A proposal: storage capacities referenced or implied in the names or advertisements for personal computers, tablets, and smartphones should not exceed the amount of space available for end-user installation of third-party applications and data, after enough software has been installed to enable all commonly advertised functionality. With today's OSes, iPads could advertise capacities no larger than 12, 28, 60, and 124 GB and the Surface Pros could be named 23 and 83 GB." Wholly agreed. When I buy a box of 100 staples, I expect it to contain ~100 staples - not 50 because the other 50 are holding the box together.
Member since:
2010-01-21
I don't know what input any hard drive manufacturers who had members in these organizations might have had might have had, but the binary prefixes (kibi/gibi/tebi/etc.) were developed by the IEC with support from the IEEE and CIPM (International Committee for Weights and Measures) due to concerns that the old "everybody knows kilo- means 1024 in the context of computers" attitude was proving problematic as computers became a more and more generally-used tool.

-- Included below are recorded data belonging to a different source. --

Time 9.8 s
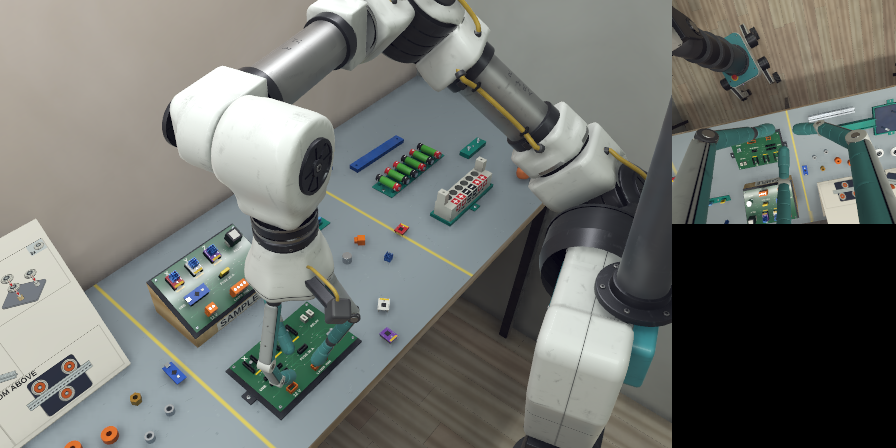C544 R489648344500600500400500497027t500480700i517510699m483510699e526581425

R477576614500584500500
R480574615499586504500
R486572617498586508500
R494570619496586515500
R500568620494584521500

It's actually meant to SOLVE the problem you're complaining about... though more in the context of standards, research, and business. (People in related but different fields both saying 5GB but meaning different things)
...because people in computer science decided "Ehh... 1000? 1024? Close enough. Use the SI prefixes."
Personally, I think it'd make more sense to complain about wood measurements like 2x4 referring to the size they're cut before the wood is dried out.
Just because Google Calculator is still non-compliant with a definition standards bodies agreed on over a decade ago doesn't mean that should continue to be the case.
GiB is unambiguous. GB will become unambiguous when we stop abusing it to refer to powers of 1024.
Complain to the hard drive manufacturers (Good. Ditch GB) or to Microsoft (Not something I want. Keep GiB.) to get them to agree on a set of units.